Remote Execution¶

lmprobe supports remote execution via nnsight and NDIF (National Deep Inference Fabric), allowing you to probe large models without local GPU resources.

US-only access

NDIF currently restricts access to US-based users. Remote functionality has not been fully integration-tested. See known considerations.

Setup¶

Install the nnsight extra:

pip install lmprobe[nnsight]

Set your API key:

export NDIF_API_KEY="your-api-key-here"

Basic usage¶

from lmprobe import Probe

probe = Probe(
    model="meta-llama/Llama-3.1-70B-Instruct",
    layers="middle",
    backend="nnsight",
    remote=True,
)

probe.fit(positive_prompts, negative_prompts)
predictions = probe.predict(test_prompts)

Per-call remote override¶

You can set remote at the probe level but override it per call. A common pattern: extract activations remotely during training (large model), then run inference locally on a smaller model or cached activations:

probe = Probe(
    model="meta-llama/Llama-3.1-70B-Instruct",
    backend="nnsight",
    remote=True,
    layers=20,
)

probe.fit(positive_prompts, negative_prompts)  # extracts remotely

# Predict locally (uses cached activations if already computed)
predictions = probe.predict(new_prompts, remote=False)

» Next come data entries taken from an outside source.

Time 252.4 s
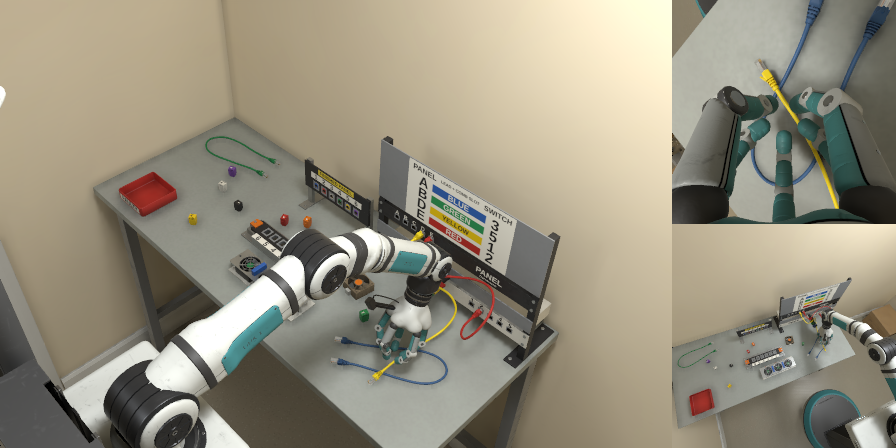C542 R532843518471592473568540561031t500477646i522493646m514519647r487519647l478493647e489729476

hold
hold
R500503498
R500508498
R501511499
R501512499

Caching with remote execution¶

Activations extracted remotely are cached locally using the same cache system as local execution. This means:

Re-running fit() or predict() with the same prompts hits the local cache
Remote calls happen only for new/uncached prompts
You can warm up the cache before a deadline:

probe.warmup(test_prompts, batch_size=4)  # cache everything remotely upfront
predictions = probe.predict(test_prompts)  # now runs fully from cache

Known considerations¶

Remote execution returns nnsight proxy tensors rather than direct tensors. lmprobe handles this via hasattr(act, "value") checks in extraction.py.
Network latency affects batch processing. Use smaller batch_size for remote calls.
Error handling for missing/invalid API keys raises an informative exception before any network calls are made.

Backend parameter¶

The backend parameter controls the extraction engine:

Value	Description
`"local"`	HuggingFace Transformers (default)
`"nnsight"`	nnsight / NDIF remote execution

remote=True requires backend="nnsight". Setting remote=True with backend="local" will raise an error.